Debt consolidation can reduce your loan amounts, but it could prevent you from getting the help that you really need.
I recently met with a potential mortgage client. This couple was trapped by one of those easy to overlook agreements found so often in troubled mortgages today. Their adjustable rate mortgage payment was about to go higher, and taxes were not included in the mortgage payment (or in their monthly budget). They were afraid they would lose their home any month. Well, they’re not alone in their situation, and coming to a mortgage professional for help was very wise. Unfortunately, they did something before coming to talk to me that hurt their FICO score and will prevent me (or anyone else) from being able to help them right now.
What did they do? They paid off their credit cards for less than the full amount owed. Why did they do that? Like many people today, they had turned to credit cards to pay their bills when they got behind. It’s not the best solution, but it’s common. The more unmanageable the credit card debt became, the more desperate they became for a quick solution. So, they turned to debt consolidation. Debt Consolidation is a tempting solution that’s better left alone. Yes, I know that you hear those radio commercials all the time, but it really is better for you to pay off your debts in full.
What is Debt Consolidation? Debt Consolidation Companies are companies that work with you and your creditors, making agreements for you to pay less than the full balance of the credit card. They are able to do this by telling the credit card companies that they should accept the lesser amount or risk nonpayment.

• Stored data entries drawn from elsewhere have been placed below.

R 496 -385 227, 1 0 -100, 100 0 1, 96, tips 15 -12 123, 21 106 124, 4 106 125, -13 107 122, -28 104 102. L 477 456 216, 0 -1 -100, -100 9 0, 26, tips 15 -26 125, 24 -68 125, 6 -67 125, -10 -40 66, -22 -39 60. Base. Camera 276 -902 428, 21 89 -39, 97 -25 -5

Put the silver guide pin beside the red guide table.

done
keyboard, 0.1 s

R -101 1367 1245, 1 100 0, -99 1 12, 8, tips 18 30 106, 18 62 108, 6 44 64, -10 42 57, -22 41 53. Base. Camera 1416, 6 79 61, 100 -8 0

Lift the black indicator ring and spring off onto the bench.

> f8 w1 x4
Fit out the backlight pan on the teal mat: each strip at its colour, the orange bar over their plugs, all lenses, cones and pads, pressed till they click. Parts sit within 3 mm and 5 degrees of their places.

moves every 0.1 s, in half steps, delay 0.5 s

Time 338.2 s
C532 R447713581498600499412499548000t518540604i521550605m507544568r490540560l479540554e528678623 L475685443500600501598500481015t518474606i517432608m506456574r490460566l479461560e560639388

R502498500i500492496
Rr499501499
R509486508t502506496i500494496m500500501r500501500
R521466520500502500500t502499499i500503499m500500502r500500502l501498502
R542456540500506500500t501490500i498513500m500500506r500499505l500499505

Sounds good for you, doesn’t it? I’m sure that you heard the phrase that if it seems to be too good to be true then it probably is. In this case, it’s true.
Debt Consolidation affects your FICO credit score. When a credit card company accepts the agreed upon payment, they report to the credit reporting agency that your account was “settled for less”. This is a negative mark on your credit. I have always told you that the more recent a negative entry on your credit report, the more it affects your credit score. Just think if you do this with multiple accounts and all the negative marks appear on your credit report. Where will your FICO score end up?

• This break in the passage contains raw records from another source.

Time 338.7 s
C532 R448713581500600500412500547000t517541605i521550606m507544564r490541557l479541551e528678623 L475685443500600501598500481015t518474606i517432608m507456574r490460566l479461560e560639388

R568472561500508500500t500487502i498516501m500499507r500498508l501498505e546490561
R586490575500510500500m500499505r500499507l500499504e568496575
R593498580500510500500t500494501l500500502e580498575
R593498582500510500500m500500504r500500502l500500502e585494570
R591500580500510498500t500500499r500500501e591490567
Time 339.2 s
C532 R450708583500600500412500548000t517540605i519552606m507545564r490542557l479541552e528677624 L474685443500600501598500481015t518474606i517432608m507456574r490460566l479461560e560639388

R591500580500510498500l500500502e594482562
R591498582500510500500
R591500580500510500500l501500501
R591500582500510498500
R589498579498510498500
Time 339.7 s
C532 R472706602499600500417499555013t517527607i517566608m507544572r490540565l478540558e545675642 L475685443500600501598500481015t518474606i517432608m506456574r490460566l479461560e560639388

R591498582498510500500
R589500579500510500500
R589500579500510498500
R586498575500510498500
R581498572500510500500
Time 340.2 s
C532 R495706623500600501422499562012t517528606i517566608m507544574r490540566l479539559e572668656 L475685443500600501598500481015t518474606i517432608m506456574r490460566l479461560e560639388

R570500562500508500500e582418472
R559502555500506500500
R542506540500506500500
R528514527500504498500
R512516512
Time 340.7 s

And to top all that off, you are paying the Debt Consolidation Company a fee to do this to your FICO score. Don’t forget that you need good credit to refinance an unmanageable mortgage, get your dream job, or lower interest rates that are draining your entire monthly budget.
The better solution would be to go to a Debt Management Company. Debt Management Companies are usually non-profit companies that will look at your whole financial picture, give you counseling and educate you. You give the Debt management Company your monthly bill paying amount and then they distribute your money to the creditors to pay down your debt. This does NOT hurt your FICO score and is the better choice. Make sure you use a reputable company – do your homework.